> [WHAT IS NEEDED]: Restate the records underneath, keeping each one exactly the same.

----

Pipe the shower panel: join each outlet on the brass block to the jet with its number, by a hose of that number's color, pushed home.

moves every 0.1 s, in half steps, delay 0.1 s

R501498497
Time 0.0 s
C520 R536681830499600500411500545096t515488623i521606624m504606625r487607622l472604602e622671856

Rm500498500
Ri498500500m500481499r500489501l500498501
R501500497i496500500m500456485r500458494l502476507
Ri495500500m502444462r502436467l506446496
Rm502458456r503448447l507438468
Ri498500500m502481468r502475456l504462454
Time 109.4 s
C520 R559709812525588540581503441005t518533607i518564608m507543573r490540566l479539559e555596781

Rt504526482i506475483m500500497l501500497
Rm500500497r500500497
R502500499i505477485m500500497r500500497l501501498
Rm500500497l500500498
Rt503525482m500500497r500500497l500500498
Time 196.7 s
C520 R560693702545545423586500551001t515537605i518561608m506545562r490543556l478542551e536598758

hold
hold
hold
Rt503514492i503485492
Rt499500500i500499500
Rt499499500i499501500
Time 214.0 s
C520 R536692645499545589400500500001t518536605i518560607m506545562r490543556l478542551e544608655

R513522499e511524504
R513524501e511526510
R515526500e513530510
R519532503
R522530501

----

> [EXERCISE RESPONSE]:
Pipe the shower panel: join each outlet on the brass block to the jet with its number, by a hose of that number's color, pushed home.

moves every 0.1 s, in half steps, delay 0.1 s

R501498497
Time 0.0 s
C520 R536681830499600500411500545096t515488623i521606624m504606625r487607622l472604602e622671856

Rm500498500
Ri498500500m500481499r500489501l500498501
R501500497i496500500m500456485r500458494l502476507
Ri495500500m502444462r502436467l506446496
Rm502458456r503448447l507438468
Ri498500500m502481468r502475456l504462454
Time 109.4 s
C520 R559709812525588540581503441005t518533607i518564608m507543573r490540566l479539559e555596781

Rt504526482i506475483m500500497l501500497
Rm500500497r500500497
R502500499i505477485m500500497r500500497l501501498
Rm500500497l500500498
Rt503525482m500500497r500500497l500500498
Time 196.7 s
C520 R560693702545545423586500551001t515537605i518561608m506545562r490543556l478542551e536598758

hold
hold
hold
Rt503514492i503485492
Rt499500500i500499500
Rt499499500i499501500
Time 214.0 s
C520 R536692645499545589400500500001t518536605i518560607m506545562r490543556l478542551e544608655

R513522499e511524504
R513524501e511526510
R515526500e513530510
R519532503
R522530501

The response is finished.